Contribution de Matthieu Bonduelle, secrétaire général du Syndicat de la magistrature, au débat organisé sur ce thème par l'hebdomadaire Témoignage Chrétien

La question formulée en soulève immédiatement une autre : en quoi la politique est-elle affaire de morale ? Posée à un magistrat, elle en appelle une troisième : en quoi la justice est-elle affaire de politique et de morale ?

De fait, la justice, comme la politique, entretient des rapports étroits avec la morale, mais ils sont souvent déniés : le droit n’aurait rien à voir avec la morale, et la justice – qui ne serait que « l’application du droit » – non plus.

L’aporie est complète lorsque, simultanément et paradoxalement, on en vient à dépolitiser le droit lui-même, en l’appréhendant de manière purement formelle. En définitive, la justice ne ressortirait ni à la morale ni à la politique ; il ne faudrait y voir qu’une technique.

Le thème de ce débat permet d’y revenir : la politique est bien une manière de morale, au sens où elle a vocation à trancher ce qui est supposé être le « bien » ou le « mal » pour la société ; le droit est de la politique – et donc de la morale – mise en forme ; la justice est du droit mis en œuvre – donc de la politique, donc de la morale.

Cela posé, évaluer le

« sens moral » des « politiques » du point de vue de la justice ne saurait se réduire à envisager la question des « affaires »

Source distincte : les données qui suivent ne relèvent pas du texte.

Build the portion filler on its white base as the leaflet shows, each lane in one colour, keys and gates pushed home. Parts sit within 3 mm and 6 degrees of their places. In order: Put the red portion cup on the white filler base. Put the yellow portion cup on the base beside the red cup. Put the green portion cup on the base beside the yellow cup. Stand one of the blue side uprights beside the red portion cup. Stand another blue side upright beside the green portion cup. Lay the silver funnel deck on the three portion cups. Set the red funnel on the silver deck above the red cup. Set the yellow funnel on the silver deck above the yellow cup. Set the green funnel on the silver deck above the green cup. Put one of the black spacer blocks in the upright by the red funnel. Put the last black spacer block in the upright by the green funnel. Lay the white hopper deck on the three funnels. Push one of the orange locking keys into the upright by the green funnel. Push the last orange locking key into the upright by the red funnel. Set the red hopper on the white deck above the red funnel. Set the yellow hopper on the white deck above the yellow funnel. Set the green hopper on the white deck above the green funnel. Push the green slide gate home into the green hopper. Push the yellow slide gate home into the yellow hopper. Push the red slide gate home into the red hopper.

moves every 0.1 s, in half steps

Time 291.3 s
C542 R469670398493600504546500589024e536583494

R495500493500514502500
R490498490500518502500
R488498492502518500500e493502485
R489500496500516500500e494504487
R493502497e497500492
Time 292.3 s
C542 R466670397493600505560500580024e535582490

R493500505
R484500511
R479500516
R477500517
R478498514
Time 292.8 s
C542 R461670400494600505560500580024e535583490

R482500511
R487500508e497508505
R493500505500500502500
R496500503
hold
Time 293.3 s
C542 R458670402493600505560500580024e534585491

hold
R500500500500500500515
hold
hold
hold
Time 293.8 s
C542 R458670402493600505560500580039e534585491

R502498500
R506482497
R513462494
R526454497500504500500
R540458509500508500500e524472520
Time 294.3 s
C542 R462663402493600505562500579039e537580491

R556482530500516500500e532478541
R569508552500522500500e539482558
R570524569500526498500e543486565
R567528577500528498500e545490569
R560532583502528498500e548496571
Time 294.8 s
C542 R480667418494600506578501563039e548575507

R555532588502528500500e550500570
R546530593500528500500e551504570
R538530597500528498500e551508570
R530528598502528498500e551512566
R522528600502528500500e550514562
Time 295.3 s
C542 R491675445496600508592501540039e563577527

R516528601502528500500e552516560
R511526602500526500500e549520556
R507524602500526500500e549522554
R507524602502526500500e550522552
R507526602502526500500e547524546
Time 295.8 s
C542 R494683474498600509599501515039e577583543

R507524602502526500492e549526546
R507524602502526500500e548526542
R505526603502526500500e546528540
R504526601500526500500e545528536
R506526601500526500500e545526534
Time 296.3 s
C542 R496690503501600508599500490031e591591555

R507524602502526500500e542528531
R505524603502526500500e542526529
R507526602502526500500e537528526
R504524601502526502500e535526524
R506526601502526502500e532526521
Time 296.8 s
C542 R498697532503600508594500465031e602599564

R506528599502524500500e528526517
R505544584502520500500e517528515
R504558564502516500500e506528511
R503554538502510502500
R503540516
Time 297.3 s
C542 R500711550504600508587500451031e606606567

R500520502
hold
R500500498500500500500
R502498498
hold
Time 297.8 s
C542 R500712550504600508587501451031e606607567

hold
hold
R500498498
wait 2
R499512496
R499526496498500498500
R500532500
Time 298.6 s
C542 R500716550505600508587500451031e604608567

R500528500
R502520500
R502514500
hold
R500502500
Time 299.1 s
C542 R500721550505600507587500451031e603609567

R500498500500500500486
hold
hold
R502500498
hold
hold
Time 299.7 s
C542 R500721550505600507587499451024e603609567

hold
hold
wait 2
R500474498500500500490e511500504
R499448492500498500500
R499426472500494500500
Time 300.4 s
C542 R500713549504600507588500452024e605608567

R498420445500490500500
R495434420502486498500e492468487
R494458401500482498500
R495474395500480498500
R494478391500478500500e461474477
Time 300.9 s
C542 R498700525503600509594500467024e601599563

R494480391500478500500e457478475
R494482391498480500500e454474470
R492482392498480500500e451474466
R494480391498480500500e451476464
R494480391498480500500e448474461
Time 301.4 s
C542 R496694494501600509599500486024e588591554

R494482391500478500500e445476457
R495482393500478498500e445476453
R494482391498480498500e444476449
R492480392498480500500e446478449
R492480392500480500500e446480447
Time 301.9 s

; il convient également d’évoquer ce que la politique fait au droit et à la justice d’un point de vue moral, c’est-à-dire aussi politique. Autrement dit, en guise de synthèse : quelle est la morale judiciaire du pouvoir actuel ?

On pourrait la résumer ainsi, sans surprise : forte avec les faibles (ou les ennemis), faible avec les forts (ou les amis). Si certains actes seraient inexplicables, en ce qu’ils seraient forcément inexcusables, injustifiables, d’autres s’expliqueraient d’autant mieux qu’il serait inconcevable de ne pas les excuser, les justifier.

C’est ainsi que la présomption d’innocence, absolue lorsqu’il est question de Brice Hortefeux ou d’Éric Woerth, devient tellement relative qu’elle se mue en présomption de culpabilité lorsqu’il s’agit de Tony Meilhon, Lies Hebbadj ou même Dominique de Villepin.

De même, la liberté d’expression, nécessairement précieuse quand c’est Éric Zemmour qui s’exprime, s’efface devant l’orgueil du chef de l’État quand un manifestant ose lui renvoyer son fameux « Casse-toi pauv’ con ! ».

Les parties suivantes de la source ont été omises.